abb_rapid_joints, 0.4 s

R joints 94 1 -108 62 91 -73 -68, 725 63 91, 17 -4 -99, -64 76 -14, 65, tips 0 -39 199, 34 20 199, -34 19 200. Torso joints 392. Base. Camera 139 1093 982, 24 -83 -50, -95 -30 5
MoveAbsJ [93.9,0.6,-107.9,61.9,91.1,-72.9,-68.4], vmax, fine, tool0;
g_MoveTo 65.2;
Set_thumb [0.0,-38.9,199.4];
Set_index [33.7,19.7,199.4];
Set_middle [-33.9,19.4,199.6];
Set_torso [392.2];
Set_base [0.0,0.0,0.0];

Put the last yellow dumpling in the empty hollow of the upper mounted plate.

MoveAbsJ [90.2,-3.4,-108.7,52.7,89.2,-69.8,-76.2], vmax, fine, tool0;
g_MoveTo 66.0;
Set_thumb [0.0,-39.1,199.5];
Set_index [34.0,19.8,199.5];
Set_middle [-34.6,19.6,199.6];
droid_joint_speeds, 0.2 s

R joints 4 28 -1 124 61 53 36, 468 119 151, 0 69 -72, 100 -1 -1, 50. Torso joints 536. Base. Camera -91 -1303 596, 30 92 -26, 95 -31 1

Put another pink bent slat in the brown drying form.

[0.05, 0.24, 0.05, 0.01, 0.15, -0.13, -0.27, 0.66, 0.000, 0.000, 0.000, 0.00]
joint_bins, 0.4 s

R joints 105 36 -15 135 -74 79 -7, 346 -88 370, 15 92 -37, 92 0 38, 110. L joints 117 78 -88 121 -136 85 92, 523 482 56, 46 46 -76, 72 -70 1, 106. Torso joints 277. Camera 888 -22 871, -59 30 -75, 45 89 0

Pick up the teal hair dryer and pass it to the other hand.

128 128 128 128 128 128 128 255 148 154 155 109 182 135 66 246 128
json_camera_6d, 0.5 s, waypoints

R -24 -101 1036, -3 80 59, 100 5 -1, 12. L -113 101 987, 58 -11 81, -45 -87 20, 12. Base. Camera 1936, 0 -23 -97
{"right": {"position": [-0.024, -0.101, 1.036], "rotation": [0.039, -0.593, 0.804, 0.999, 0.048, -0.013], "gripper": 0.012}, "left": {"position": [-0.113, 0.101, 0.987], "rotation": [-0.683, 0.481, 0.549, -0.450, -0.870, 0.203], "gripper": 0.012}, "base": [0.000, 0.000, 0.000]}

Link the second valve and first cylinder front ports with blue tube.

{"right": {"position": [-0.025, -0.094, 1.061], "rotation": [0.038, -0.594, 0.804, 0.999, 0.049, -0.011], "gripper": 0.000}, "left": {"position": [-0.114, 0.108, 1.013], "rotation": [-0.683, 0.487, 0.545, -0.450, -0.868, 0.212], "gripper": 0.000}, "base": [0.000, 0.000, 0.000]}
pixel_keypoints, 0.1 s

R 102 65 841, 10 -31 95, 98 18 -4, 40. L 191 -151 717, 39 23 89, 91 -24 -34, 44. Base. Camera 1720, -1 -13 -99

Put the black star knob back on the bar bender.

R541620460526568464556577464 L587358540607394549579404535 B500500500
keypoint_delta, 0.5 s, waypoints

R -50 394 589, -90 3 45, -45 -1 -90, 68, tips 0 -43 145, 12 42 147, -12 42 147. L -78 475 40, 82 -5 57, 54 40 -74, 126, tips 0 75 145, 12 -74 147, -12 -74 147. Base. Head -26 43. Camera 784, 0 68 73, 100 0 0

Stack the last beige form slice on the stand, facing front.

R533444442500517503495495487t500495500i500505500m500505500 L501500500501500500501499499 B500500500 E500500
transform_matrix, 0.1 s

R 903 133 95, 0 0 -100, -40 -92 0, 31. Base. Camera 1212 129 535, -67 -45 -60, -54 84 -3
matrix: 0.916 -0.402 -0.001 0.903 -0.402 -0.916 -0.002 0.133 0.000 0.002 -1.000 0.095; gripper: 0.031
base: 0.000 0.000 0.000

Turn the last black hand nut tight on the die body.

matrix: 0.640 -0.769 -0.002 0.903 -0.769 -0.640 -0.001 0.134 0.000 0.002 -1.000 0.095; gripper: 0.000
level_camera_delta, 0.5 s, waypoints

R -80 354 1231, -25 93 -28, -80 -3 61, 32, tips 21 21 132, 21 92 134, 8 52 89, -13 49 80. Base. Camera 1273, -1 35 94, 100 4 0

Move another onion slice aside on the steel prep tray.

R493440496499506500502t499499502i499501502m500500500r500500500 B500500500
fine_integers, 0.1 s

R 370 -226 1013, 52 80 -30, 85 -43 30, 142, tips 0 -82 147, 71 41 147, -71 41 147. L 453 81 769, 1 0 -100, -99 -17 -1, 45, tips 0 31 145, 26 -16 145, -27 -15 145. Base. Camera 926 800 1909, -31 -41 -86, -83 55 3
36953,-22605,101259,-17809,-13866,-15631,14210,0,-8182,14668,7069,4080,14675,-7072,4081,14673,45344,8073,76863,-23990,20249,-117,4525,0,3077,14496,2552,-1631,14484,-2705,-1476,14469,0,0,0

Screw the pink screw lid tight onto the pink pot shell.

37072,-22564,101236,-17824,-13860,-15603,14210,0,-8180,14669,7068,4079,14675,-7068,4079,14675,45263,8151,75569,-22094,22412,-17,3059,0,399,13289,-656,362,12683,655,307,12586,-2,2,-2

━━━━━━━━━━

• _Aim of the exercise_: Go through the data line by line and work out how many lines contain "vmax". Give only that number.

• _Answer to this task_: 2